Abstract: FR-OR90
Purine and Pyrimidine Metabolism Decrease in the First Hour of Warm Ischemia in Kidney Tissue: Spatiotemporal Detection by Mass Spectrometry Imaging
Session Information
- Pathology and Lab Medicine Advances
October 25, 2024 | Location: Room 2, Convention Center
Abstract Time: 05:50 PM - 06:00 PM
Category: Pathology and Lab Medicine
- 1800 Pathology and Lab Medicine
Authors
- Peutz-Kootstra, Carine, Gelre Ziekenhuizen, Apeldoorn, Gelderland, Netherlands
- Balluff, Benjamin, Maastricht Multimodal Molecular Imaging Institute - M4i, Maastricht, Netherlands
- Van smaalen, Tim C., Maastricht Universitair Medisch Centrum+, Maastricht, Limburg, Netherlands
- Snoeijs, Maarten G., Maastricht Universitair Medisch Centrum+, Maastricht, Limburg, Netherlands
- Heeren, Ron M.A., Maastricht Multimodal Molecular Imaging Institute - M4i, Maastricht, Netherlands
- de Hoogt, Patrick A., Maastricht Universitair Medisch Centrum+, Maastricht, Limburg, Netherlands
Background
Warm ischemia is an important cause of acute kidney injury. Mass Spectrometry Imaging (MSI) can visualize metabolic alterations in renal tissue biopsies.
Methods
In order to identify alternating metabolites during the first hour of warm ischemia, kidney samples from five pigs were measured by high-mass resolution matrix-assisted laser desorption/ionization (MALDI) MSI after 0, 20, 40, and 60 minutes of warm ischemia.
Results
Contrasting the metabolites’ distributions with the kidney’s microanatomy revealed a cortical decrease in abundance of 56 metabolite signals between 0 and 40 minutes, and of 89 signals between 0 and 60 minutes. Tandem MS identified eleven metabolites of which ten belong to the purine and pyrimidine pathways. There was an attenuated loss of adenosine tri- and diphosphate (ATP and ADP) in medullary rays. Phosphatidylserine 18:0_18:1 was decreased in the cortex, but only in the first 40 minutes of ischemia.
Conclusion
In conclusion, MSI discerns metabolites with differential spatial and temporal expression during warm ischemic injury in renal tissue. Rapid cortical, but slow medullary loss of ATP and ADP metabolism discriminates energy homeostasis pathways affected by acute kidney injury.

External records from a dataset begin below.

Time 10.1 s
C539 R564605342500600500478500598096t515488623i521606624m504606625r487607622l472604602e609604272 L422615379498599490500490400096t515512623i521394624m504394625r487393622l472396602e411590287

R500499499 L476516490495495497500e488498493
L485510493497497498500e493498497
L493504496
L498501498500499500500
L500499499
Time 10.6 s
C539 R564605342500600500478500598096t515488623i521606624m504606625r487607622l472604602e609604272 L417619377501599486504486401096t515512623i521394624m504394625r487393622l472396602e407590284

Figure 1. Different spatiotemporal expression patterns of metabolites identified by MSI and MS/MS. Heat map analysis (panel A) of the eleven identified compounds shows differences in spatial expression pattern over time. Panell B shows a different spatial expression for ATP (yellow) and AMP (green) at 0 minutes in cortex and medulla, with a decrease after 20, 40 and 60 minutes of warm ischemia. Higher magnification (panel C) shows that expression of ATP remains in the medullary rays, while AMP expression is still diffusely present in the cortex after 20 minutes of warm ischemia.